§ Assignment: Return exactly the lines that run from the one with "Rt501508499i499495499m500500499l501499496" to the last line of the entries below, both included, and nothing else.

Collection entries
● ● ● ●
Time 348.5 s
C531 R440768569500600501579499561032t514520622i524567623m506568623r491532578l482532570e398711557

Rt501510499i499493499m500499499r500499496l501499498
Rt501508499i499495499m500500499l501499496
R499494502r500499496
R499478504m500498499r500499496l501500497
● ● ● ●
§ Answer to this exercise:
Rt501508499i499495499m500500499l501499496
R499494502r500499496
R499478504m500498499r500499496l501500497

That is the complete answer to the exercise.